半个小时之后,我出现在城市里的大路上。天还没亮,路上没有行人,时见形状各异的小型飞船静卧在路边。路的两侧,栋栋百余层高的大厦此起彼伏,森林般屹立在黎明前的昏暗里。天上的月色都被它们挡住,在路上投出大片黑影。
不自觉的,就来到一处地方。这是一个不大的酒店,名字叫做“别来阁”,以前我和几个朋友常来这里喝喝酒。酒店的老板是个胖胖的中年人,名字叫多姆,为人颇为忠厚老实,是在达勒姆星土生土长的本地人,他的父辈是这里的矿工,积攒了一些钱就开了家酒店。
达勒姆星在这里被称为科技星,由于这个星球上蕴藏着几种极其稀有的矿石,所以达勒姆星实为人类在伽马星区的最大的一个采矿星,各大矿业集团云集于此,也正因为这样,银联教育规划部在达勒姆星上设立了多所大学,和田科技就是其中最有名的一所。
在达勒姆星球上,生活的大多是他处移民过来的矿工。这些矿工的后代大多都继续生活在这里。多姆开的这家酒店不是很大,由于多姆的诚实本分,生意也算过得去。我第一次来这里是为的“别来阁”这个名字,后来觉得这里的老板很是可爱,就常带着朋友们一起过来。当然,最常来的,还是我和新月。
我来到酒店门口,细细端详着酒店有些灰旧的门阑,心中颇多感慨。
现在,虽然已过凌晨,酒店的灯还亮着,里面有三三两两的客人。我推门进去,挑靠窗的座位坐下。还在柜台后打着瞌睡的多姆被搅醒,他惺松着双眼看到了我的背影,从柜台上取了一瓶烈酒,两个杯子,来到我身边,道:“是萧楚啊,这次怎么一个人啊,来,老哥陪你喝一杯。”
我的名字是萧楚。苦笑着看着他,我道:“很快我就要走了,还真舍不得这里的气氛和老板你,所以就一个人过来看看。”手中接过他的杯子,轻轻的抿了一口。

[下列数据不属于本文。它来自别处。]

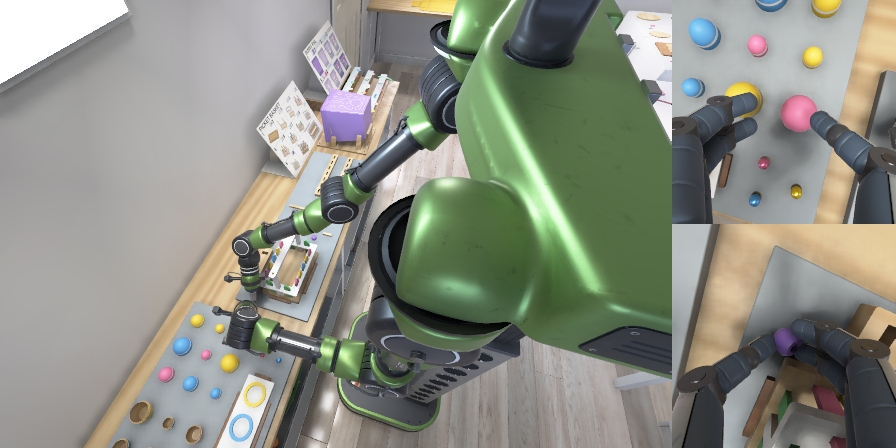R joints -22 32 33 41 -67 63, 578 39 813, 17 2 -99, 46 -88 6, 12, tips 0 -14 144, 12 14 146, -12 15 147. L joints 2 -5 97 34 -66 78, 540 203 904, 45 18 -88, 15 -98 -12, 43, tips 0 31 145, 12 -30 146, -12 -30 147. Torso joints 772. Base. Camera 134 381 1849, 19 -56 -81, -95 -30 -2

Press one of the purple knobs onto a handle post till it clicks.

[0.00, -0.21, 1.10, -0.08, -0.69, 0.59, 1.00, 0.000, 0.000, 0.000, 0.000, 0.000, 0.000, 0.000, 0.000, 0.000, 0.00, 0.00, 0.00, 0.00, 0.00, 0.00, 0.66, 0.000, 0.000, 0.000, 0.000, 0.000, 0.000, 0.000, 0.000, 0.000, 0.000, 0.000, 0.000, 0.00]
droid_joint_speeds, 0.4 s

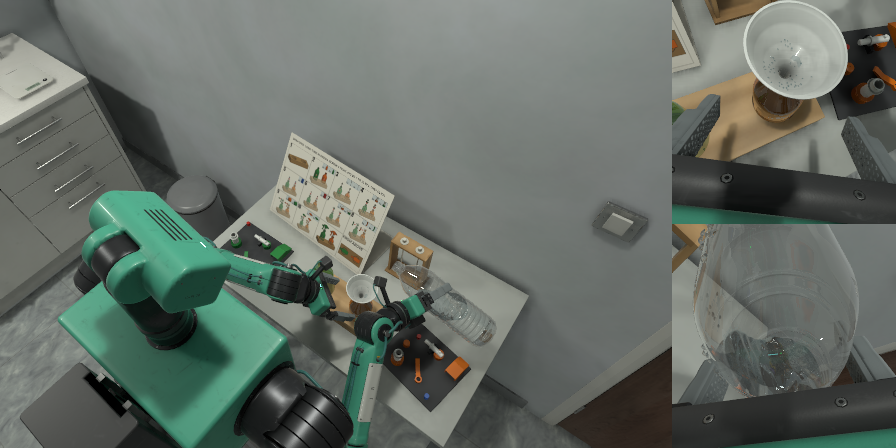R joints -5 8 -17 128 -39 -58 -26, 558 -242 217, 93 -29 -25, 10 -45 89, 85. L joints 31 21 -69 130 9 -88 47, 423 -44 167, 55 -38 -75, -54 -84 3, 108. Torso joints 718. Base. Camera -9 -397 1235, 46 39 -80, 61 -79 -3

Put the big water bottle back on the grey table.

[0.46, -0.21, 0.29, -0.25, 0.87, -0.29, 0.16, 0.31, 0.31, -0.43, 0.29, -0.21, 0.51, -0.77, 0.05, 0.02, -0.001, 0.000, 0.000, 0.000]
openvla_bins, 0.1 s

多姆愣了片刻,随即缓缓坐在我前面的椅子上,给自己也倒了一杯酒,道:“人总是要走的,你还年轻啊,该四处走走……来,我们干一杯,这次是我这里最好的酒,我请你的。”
我深深地喝了一口,口中细细品了品味道,确实不错,酒味悠软绵长。放下杯子,长长出了口气,我道:“现在还由人来服务的酒店,在科技星不多了,我就是喜欢这里的人情味,还有老板你诚而不欺的态度。只不过这样下去,你的酒店也赚不到多少钱。“
多姆笑了,他道:“这你就错了,只要有你这样的客人一个,我就赔不了的。而且,大多数人都不大喜欢机器服务的那种冷冰冰的感觉,所以我的客人也不少,你看现在都这时候了,还有客人呢。”
我道:“也许你是对的。而且,我想你是颇喜欢这样的工作。”
多姆大笑,道:“兄弟你知我!我可不想整日面对一堆机器,还是有人在,我才感觉好些。也许是我离不开人群吧。”
我点头。
这时,店门被推开,裹着寒气走进六七个人。这几个人神形彪焊,眼神森冷,一见就知不是什么好的路数。

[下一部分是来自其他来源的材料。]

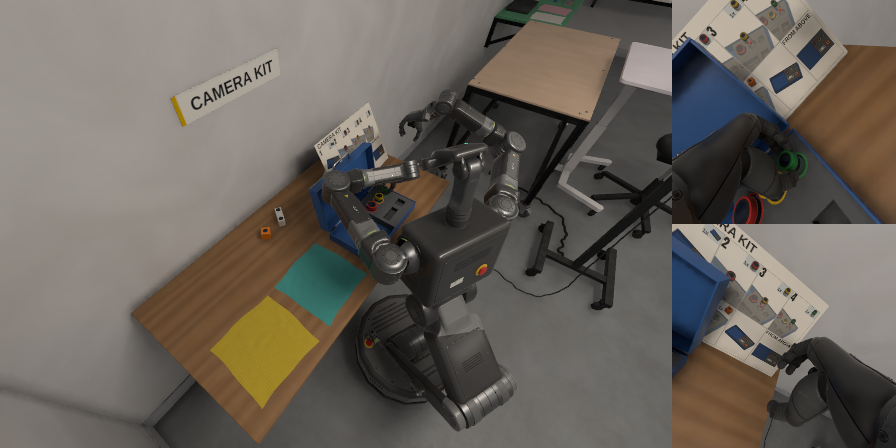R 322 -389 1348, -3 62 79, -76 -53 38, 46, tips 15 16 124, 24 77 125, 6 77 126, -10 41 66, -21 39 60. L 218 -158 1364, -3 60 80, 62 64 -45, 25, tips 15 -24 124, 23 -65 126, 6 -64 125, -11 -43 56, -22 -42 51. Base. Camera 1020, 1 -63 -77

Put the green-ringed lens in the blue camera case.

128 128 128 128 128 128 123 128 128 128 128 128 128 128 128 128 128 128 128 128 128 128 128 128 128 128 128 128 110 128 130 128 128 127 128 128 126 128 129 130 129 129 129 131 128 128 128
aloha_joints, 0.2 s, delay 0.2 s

阿陵不知什么时候从我脑中醒来,她道:“小心这几个人,他们很麻烦。”
我默不作声地接着喝酒,多姆则慌忙起身去招待刚来的几人。
那七人中为首一个,身高一米七、八,右臂被什么利器齐根断去,脸上刀疤纵横,鄂下有短须,目光阴沉。他开口道:“老板,我们兄弟又困又乏,要最好的酒菜暖暖身子。”
多姆点头去了,不片刻,七八样热腾腾的菜肴端上了桌子。多姆打开了两瓶酒,酒名月夜,是我现在正在喝的酒。据我所知,这种酒价格不菲。
那七个人扬脖猛灌,喝完,皆赞好酒。
平静的小店随即喧闹起来。
多姆过来我身边,接着和我闲聊,而我则分神注意那边的动静。
那七人中,有一颇为猥琐的汉子杯酒下肚,脸泛潮红,他对那为首之人道:“老大,这次真他妈的邪气,熟透的鸭子就那么插翅飞了,害得我们兄弟空欢喜了一场。”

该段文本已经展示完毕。